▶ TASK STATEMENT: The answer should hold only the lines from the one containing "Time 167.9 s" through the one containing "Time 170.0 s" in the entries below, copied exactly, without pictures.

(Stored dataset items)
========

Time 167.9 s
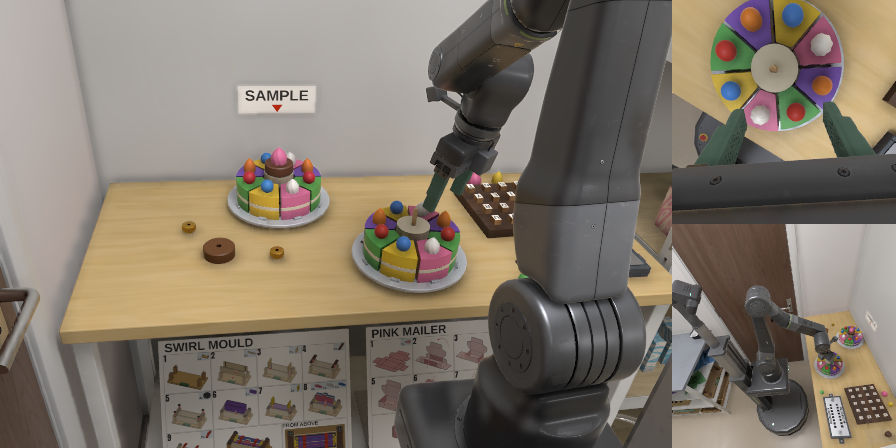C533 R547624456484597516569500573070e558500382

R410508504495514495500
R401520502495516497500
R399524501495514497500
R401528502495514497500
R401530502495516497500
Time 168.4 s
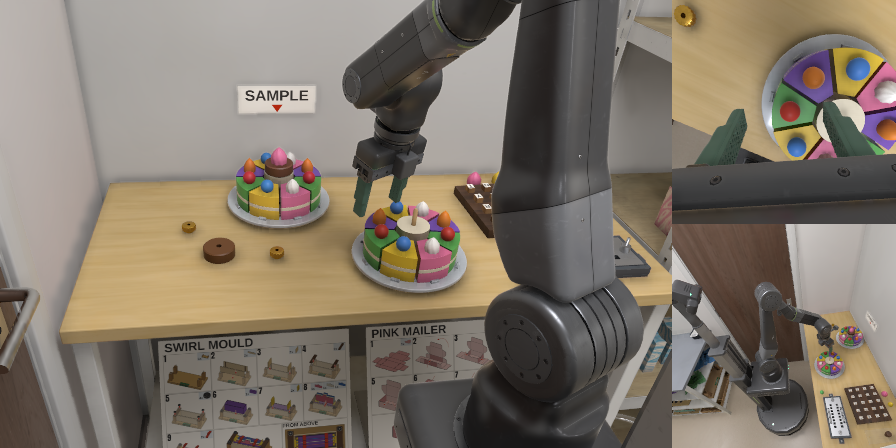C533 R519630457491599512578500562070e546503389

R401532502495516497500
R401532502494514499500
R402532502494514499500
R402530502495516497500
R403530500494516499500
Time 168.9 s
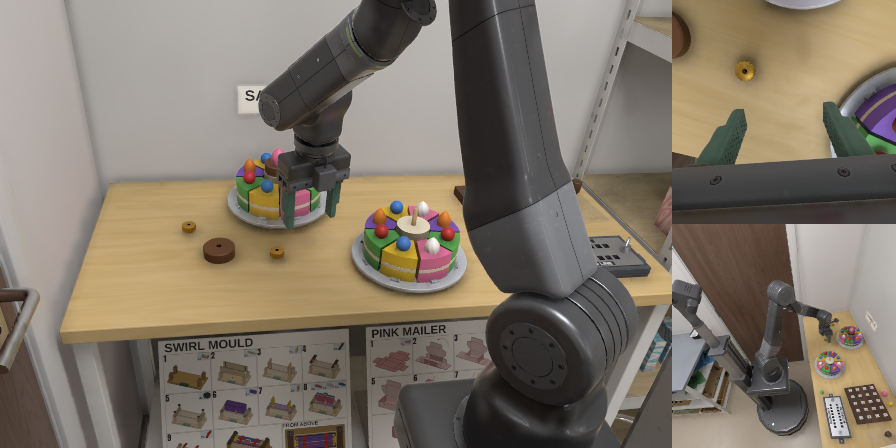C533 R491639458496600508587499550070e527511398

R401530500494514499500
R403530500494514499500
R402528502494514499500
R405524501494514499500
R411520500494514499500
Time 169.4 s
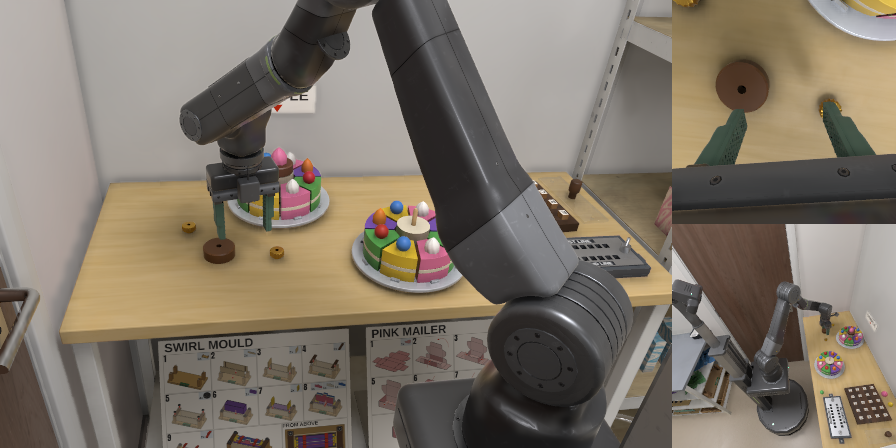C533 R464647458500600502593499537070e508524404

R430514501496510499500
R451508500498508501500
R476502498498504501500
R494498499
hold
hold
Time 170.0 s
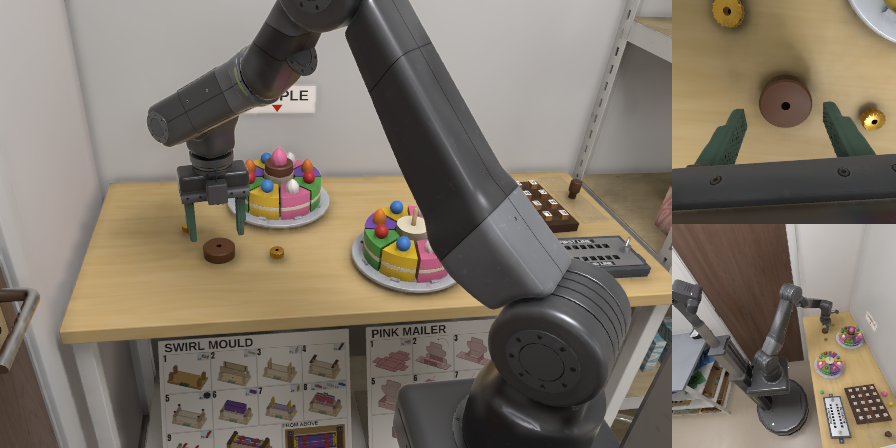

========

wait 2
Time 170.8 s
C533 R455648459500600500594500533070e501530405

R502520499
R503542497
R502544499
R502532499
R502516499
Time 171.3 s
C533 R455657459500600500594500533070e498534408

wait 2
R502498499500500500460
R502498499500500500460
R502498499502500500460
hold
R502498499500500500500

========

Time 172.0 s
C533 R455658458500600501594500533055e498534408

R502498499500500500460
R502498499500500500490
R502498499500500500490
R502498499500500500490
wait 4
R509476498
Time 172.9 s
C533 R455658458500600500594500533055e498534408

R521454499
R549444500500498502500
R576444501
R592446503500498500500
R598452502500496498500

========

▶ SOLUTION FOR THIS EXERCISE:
Time 167.9 s
C533 R547624456484597516569500573070e558500382

R410508504495514495500
R401520502495516497500
R399524501495514497500
R401528502495514497500
R401530502495516497500
Time 168.4 s
C533 R519630457491599512578500562070e546503389

R401532502495516497500
R401532502494514499500
R402532502494514499500
R402530502495516497500
R403530500494516499500
Time 168.9 s
C533 R491639458496600508587499550070e527511398

R401530500494514499500
R403530500494514499500
R402528502494514499500
R405524501494514499500
R411520500494514499500
Time 169.4 s
C533 R464647458500600502593499537070e508524404

R430514501496510499500
R451508500498508501500
R476502498498504501500
R494498499
hold
hold
Time 170.0 s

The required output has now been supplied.